Long’s parents helped identify him in the surveillance videos, calling the police to say they recognized their son. According to The New York Times, Long’s parents had reported him missing in January 2019.

“They come across as a good Christian family,” Mary Morgan, a neighbor of the suspect’s family, told The Washington Post. “They used to go to church on a regular basis, and I’ve never seen anything bad out of them.”

The Daily Beast also noted the tagline on an Instagram account that appeared to belong to Long: “Pizza, guns, drums, music, family, and God. This pretty much sums up my life. It’s a pretty good life.”

Long was first identified as a suspect in shootings at Young’s Asian Massage Parlor in Cherokee County, which left four dead and one injured. Video footage captured the suspect pulling up at 4:50 p.m. Tuesday, minutes before the shooting, according to the Cherokee sheriff’s office. 


Around 5:45 p.m., four more people were shot and killed in two Atlanta spas across the street from each other. 

“It does appear that it’s the same suspect,” Baker told The Atlanta Journal-Constitution, based on surveillance images that place Long’s car at the second and third crime scenes.


RELATED: The Atlanta massacre is yet another reminder we desperately need race-conscious discipleship


Long was captured about 150 miles south of Atlanta, in Crisp County, around 8:30 p.m. 

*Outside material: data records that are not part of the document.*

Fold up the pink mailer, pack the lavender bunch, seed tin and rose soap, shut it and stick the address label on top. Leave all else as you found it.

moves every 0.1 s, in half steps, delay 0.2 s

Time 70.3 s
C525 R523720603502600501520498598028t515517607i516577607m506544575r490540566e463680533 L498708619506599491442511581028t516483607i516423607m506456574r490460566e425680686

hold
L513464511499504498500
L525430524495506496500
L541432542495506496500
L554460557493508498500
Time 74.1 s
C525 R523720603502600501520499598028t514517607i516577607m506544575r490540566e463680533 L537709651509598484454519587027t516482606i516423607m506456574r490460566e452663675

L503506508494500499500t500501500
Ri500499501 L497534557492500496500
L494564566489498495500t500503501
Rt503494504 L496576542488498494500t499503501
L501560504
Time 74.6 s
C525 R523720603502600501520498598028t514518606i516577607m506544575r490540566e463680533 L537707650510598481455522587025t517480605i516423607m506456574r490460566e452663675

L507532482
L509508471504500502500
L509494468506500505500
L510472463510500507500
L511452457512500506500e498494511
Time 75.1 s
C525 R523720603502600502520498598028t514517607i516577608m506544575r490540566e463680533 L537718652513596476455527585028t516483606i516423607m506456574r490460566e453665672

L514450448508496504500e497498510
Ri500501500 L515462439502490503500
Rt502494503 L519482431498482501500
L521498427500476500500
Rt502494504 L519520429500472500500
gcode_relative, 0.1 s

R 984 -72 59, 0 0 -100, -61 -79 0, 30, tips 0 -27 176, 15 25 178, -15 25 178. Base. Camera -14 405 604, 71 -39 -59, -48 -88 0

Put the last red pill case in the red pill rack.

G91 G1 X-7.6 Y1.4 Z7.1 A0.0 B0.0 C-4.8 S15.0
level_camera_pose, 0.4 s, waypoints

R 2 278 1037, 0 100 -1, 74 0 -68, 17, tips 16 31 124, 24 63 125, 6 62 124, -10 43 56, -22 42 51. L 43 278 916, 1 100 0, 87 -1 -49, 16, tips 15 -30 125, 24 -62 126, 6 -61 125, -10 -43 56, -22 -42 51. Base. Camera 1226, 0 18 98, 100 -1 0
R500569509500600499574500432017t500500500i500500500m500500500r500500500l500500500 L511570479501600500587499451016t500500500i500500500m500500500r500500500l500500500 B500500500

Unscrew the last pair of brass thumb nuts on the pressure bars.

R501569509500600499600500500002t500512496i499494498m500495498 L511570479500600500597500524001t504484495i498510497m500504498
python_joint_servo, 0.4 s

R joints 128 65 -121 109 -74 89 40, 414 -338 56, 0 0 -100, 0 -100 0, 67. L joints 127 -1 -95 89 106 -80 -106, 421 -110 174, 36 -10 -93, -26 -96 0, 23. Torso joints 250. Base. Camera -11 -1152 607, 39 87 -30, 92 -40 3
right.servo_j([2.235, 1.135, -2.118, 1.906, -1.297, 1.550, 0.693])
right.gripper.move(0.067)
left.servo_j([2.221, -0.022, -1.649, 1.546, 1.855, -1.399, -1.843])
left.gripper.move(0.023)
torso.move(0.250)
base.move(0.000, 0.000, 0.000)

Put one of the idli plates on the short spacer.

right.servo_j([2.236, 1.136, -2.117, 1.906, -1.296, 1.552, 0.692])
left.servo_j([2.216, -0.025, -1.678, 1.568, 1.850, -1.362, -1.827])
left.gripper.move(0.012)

President Joe Biden spoke on Wednesday after being briefed on the shootings, saying that though he did not want to draw conclusions about the motivation behind the killings, he knows “Asian Americans are very concerned. Because, as you know, I have been speaking about the brutality against Asian Americans for the last couple months, and I think it’s very, very troubling.”

Vice President Kamala Harris, the first woman and the first Asian American to hold the office, responded to the shootings as well on Wednesday, speaking during a meeting with Irish officials. “I do want to say to our Asian American community that we stand with you and understand how this has frightened and shocked and outraged all people,” she said.

This story was updated to reflect new information that Long’s father was not a pastor, but a church lay leader.